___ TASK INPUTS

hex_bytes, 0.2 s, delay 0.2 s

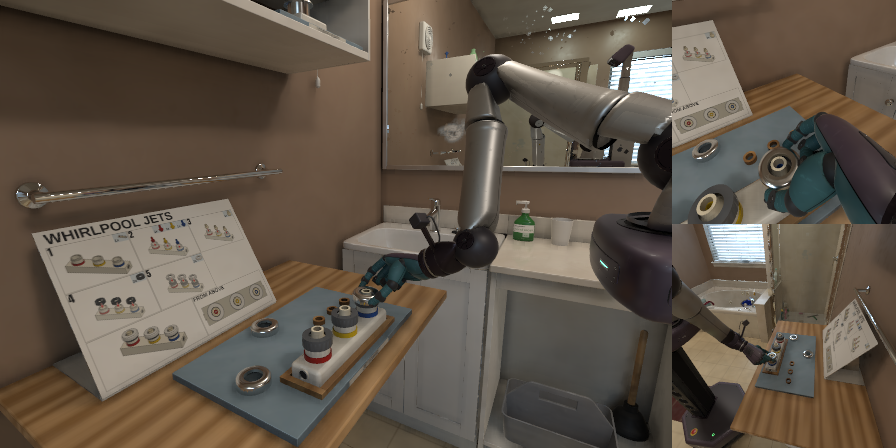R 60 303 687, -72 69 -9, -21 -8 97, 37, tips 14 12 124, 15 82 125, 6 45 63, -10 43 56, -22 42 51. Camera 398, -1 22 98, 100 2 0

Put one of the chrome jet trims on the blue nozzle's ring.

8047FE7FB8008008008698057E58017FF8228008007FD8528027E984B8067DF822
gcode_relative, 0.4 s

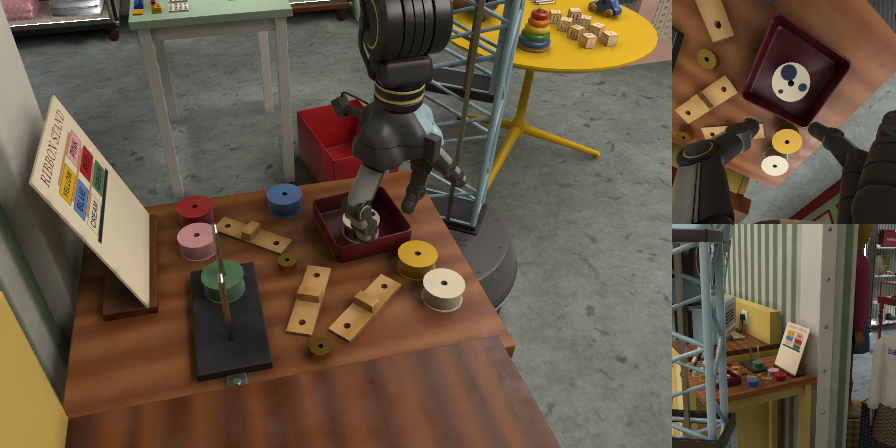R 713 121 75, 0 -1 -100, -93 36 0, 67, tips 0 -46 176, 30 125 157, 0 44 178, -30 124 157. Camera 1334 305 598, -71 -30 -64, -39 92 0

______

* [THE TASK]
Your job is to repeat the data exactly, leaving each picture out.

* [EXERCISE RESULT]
hex_bytes, 0.2 s, delay 0.2 s

R 60 303 687, -72 69 -9, -21 -8 97, 37, tips 14 12 124, 15 82 125, 6 45 63, -10 43 56, -22 42 51. Camera 398, -1 22 98, 100 2 0

Put one of the chrome jet trims on the blue nozzle's ring.

8047FE7FB8008008008698057E58017FF8228008007FD8528027E984B8067DF822
gcode_relative, 0.4 s

R 713 121 75, 0 -1 -100, -93 36 0, 67, tips 0 -46 176, 30 125 157, 0 44 178, -30 124 157. Camera 1334 305 598, -71 -30 -64, -39 92 0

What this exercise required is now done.